In one possible implementation manner, the describing the running dynamics of the direct current motor through the discrete time model with the markov parameters, and constructing the open loop system model with the time-varying time delay of the direct current motor includes:

describing the running dynamics of the direct current motor by the following discrete time Markov jump model to obtain an open-loop system model with time-varying time delay of the direct current motor:

wherein k is the specific moment of discrete time; x (k) ∈R ⁿ Is the system state of the direct current motor; u (k) ∈R ^p The quantized control signal is used as a quantized control signal of the direct current motor; omega (k) ∈R ^m Is contained in l ₂ [0, +%), z (k) ∈R ^d The system output of the direct current motor is that rho (k) is the initial state of the system of the direct current motor, and n, p, m and d are the variable dimensions; d (k) is time-varying time delay of the direct current motor, and meets the requirement ofWherein, d is 0.ltoreq.d->Upper and lower bounds for d (k), respectively; a is that _τk ,A _d,τk ,B _1τk ,D _1τk ,C _τk ,C _d,τk ,B _2τk ,D _2τk All are preset system matrix parameters; τk is a random variable, a Markov process, and τk values are included in the set +.>In (1), transition probability pi _ab The method comprises the following steps: />

Pr{τ(k+1)＝b|τk＝a}＝π _ab

Wherein pi _ab ∈[0,1]And for allThere is->

In one possible implementation manner, the constructing the feedback controller of the direct current motor by weighting the time-varying delay system state and the normal system state of the direct current motor and obtaining the control signal according to the feedback controller includes:

the feedback controller of the direct current motor is constructed as follows:

v(k)＝K(τk)x(k)+K _d (τk)x(k-d(k))

wherein v (K) is a control signal of the DC motor, K (τk) and K _d And (τk) is a feedback controller parameter.

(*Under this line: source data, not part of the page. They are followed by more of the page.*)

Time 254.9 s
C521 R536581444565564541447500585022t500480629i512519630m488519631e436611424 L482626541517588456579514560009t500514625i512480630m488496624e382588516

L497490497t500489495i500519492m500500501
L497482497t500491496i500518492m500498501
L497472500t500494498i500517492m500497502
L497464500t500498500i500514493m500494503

In one possible implementation, the quantizing the control signal by the logarithmic quantizer includes:

the control signal is quantized using a logarithmic quantizer as follows:

f(v)＝[f ₁ (v ₁ ),f ₂ (v ₂ ),...,f _q (v _q )] ^T

δ _i ＝[(1-ρ _i )/(1+ρ _i )]

where q is the total number of logarithmic quantizers, v ₁ Is the i-th element of the control signal v and satisfies f _i (-v _i )＝-f _i (-v _i )，χ _i Is the quantization level set, χ, of the logarithmic quantizer _ij Is a quantized value, 0 < ρ _i < 1 is a preset quantization density, delta _i For the quantization density function, i and j are function subscripts;

the processing the quantization error by adopting the sector boundary method to obtain the quantization control signal comprises the following steps:

the quantization error delta is processed by the following method _k v(k)：

f(v(k))-v(k)＝Δ _k v(k)

Wherein delta is _k ＝diag{Δ _1k ,Δ _2k ,...Δ _qk }；||Δ _ik ||≤δ _i ；Δ _ik The quantized coefficient of the ith control signal at the k moment;

resulting in quantization control signal u (k) =f (v (k))= (i+Δ _k )v(k)；

The obtaining the closed loop system model of the direct current motor according to the quantized control signal and the open loop system model comprises the following steps:

substituting the quantized control signal into an open-loop system model to obtain a closed-loop system model of the direct current motor as follows:

wherein:/>

in one possible embodiment, the configuration is such that the closed loop system model satisfies l ₂ -l _∞ The performance constrained and randomly stable Lyapunov function includes:

the following Lyapunov function was constructed:

wherein,τk＝a，τ(k+1)＝b，P _a (k)、Q ₁ (i)、Q ₂ (i) And Q ₃ (i) For the pending Lyapunov matrix, H ₁ And H ₂ For the relaxation variables to be solved, ζ (i) is the system state difference of the direct current motor at the moment i+1 and the moment i, and ζ (k) is the system state difference of the direct current motor at the moment k+1 and the moment k.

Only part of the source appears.